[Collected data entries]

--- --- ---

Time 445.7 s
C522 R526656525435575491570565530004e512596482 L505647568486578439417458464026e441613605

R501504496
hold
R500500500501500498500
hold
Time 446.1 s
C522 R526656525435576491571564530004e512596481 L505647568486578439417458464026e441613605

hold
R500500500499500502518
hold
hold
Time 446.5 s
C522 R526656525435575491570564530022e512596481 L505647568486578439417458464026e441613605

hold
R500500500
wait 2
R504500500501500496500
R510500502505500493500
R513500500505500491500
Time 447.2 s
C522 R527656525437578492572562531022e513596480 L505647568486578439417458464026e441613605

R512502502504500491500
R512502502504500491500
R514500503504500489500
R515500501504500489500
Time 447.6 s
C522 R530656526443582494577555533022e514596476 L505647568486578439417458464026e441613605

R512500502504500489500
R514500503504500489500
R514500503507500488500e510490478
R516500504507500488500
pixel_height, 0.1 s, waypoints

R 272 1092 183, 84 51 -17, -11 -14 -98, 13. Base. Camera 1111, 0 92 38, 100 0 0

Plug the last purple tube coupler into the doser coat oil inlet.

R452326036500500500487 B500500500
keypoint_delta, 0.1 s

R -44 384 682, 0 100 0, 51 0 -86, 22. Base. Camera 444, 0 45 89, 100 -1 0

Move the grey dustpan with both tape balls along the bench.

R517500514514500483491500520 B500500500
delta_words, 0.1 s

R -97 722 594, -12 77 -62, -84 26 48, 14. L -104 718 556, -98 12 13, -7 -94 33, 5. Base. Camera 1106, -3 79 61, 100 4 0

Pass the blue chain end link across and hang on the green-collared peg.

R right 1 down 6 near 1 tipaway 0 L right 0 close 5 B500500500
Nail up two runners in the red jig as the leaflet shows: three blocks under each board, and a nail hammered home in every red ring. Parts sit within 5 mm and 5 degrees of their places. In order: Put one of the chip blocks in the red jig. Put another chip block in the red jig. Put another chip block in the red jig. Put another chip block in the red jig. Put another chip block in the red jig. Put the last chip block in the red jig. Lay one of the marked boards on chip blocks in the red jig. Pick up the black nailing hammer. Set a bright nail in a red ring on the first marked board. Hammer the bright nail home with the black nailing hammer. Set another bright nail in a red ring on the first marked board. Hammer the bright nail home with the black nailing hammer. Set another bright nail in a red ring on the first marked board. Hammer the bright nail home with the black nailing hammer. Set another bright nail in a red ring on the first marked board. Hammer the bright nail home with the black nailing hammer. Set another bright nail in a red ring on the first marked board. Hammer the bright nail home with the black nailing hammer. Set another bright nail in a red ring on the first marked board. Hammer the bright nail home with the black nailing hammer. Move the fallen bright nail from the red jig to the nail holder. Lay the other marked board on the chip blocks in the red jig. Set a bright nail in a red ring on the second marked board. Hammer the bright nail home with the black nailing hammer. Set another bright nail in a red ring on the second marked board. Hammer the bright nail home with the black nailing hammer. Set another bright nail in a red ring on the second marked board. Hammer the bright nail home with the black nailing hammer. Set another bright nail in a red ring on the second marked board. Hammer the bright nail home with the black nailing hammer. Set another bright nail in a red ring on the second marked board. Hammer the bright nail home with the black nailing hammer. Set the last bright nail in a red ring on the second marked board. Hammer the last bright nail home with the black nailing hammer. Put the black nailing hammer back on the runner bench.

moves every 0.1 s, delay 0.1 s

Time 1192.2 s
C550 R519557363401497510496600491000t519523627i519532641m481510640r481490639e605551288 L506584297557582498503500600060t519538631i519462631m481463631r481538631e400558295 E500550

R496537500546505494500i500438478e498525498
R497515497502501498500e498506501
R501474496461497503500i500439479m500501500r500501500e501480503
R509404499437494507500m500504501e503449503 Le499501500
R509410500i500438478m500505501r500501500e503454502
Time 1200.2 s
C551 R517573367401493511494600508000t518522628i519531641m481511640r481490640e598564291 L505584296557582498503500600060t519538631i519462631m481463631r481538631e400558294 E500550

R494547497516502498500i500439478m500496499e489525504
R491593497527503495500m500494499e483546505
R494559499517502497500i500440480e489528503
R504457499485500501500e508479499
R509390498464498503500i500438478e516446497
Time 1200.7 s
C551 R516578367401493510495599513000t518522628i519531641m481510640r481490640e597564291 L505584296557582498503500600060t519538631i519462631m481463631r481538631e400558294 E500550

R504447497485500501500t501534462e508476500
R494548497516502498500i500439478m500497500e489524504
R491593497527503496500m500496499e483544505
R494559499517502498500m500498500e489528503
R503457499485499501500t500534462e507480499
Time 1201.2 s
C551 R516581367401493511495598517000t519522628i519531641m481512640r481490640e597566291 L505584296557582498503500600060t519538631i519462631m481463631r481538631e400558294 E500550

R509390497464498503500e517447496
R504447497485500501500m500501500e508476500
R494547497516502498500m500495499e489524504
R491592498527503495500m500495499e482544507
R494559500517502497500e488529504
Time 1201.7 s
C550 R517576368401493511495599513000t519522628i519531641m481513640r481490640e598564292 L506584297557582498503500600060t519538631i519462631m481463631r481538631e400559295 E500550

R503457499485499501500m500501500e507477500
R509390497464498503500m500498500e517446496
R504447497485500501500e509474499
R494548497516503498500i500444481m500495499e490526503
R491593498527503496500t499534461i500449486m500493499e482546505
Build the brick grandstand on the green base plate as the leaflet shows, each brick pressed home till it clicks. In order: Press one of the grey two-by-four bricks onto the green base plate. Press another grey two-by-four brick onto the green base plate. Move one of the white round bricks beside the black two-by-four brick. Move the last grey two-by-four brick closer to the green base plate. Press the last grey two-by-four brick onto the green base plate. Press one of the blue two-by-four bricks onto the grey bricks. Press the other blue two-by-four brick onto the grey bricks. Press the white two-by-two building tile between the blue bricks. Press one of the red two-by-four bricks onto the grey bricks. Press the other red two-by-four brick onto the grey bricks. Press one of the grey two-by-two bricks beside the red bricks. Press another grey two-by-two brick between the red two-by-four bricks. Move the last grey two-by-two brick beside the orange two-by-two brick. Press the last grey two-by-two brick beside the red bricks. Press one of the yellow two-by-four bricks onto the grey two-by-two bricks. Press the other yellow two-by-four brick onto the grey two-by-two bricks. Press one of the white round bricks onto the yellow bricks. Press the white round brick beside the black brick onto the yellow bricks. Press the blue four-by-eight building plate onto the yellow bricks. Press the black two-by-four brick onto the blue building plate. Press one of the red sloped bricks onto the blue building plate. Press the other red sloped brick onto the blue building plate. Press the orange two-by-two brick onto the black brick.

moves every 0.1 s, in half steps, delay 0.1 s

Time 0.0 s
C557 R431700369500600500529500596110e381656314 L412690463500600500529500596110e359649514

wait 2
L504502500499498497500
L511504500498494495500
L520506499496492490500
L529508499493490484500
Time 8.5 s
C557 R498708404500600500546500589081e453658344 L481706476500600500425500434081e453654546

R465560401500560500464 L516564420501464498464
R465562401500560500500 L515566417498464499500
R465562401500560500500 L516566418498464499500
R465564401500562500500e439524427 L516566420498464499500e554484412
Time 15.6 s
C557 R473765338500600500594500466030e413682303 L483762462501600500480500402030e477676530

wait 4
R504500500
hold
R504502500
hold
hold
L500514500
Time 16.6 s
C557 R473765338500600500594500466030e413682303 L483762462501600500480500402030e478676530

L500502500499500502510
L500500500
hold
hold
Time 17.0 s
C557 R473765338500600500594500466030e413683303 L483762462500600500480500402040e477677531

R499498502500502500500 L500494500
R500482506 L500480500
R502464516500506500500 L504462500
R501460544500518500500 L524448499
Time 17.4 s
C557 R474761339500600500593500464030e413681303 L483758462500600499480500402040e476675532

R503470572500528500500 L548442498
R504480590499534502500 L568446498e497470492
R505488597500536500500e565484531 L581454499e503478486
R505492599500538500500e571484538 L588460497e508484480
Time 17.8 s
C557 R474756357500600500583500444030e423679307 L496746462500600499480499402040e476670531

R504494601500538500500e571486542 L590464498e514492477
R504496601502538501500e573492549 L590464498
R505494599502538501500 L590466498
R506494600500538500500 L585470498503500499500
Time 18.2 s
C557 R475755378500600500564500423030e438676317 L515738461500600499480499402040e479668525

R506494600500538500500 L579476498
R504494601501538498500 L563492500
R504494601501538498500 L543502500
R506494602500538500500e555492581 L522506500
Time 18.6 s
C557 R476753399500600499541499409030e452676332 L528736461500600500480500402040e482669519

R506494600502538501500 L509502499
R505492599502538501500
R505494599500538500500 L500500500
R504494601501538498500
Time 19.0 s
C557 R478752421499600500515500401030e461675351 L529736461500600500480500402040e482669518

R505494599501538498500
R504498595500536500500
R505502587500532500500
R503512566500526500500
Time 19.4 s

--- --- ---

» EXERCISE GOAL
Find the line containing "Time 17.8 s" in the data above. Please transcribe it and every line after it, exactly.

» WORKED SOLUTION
Time 17.8 s
C557 R474756357500600500583500444030e423679307 L496746462500600499480499402040e476670531

R504494601500538500500e571486542 L590464498e514492477
R504496601502538501500e573492549 L590464498
R505494599502538501500 L590466498
R506494600500538500500 L585470498503500499500
Time 18.2 s
C557 R475755378500600500564500423030e438676317 L515738461500600499480499402040e479668525

R506494600500538500500 L579476498
R504494601501538498500 L563492500
R504494601501538498500 L543502500
R506494602500538500500e555492581 L522506500
Time 18.6 s
C557 R476753399500600499541499409030e452676332 L528736461500600500480500402040e482669519

R506494600502538501500 L509502499
R505492599502538501500
R505494599500538500500 L500500500
R504494601501538498500
Time 19.0 s
C557 R478752421499600500515500401030e461675351 L529736461500600500480500402040e482669518

R505494599501538498500
R504498595500536500500
R505502587500532500500
R503512566500526500500
Time 19.4 s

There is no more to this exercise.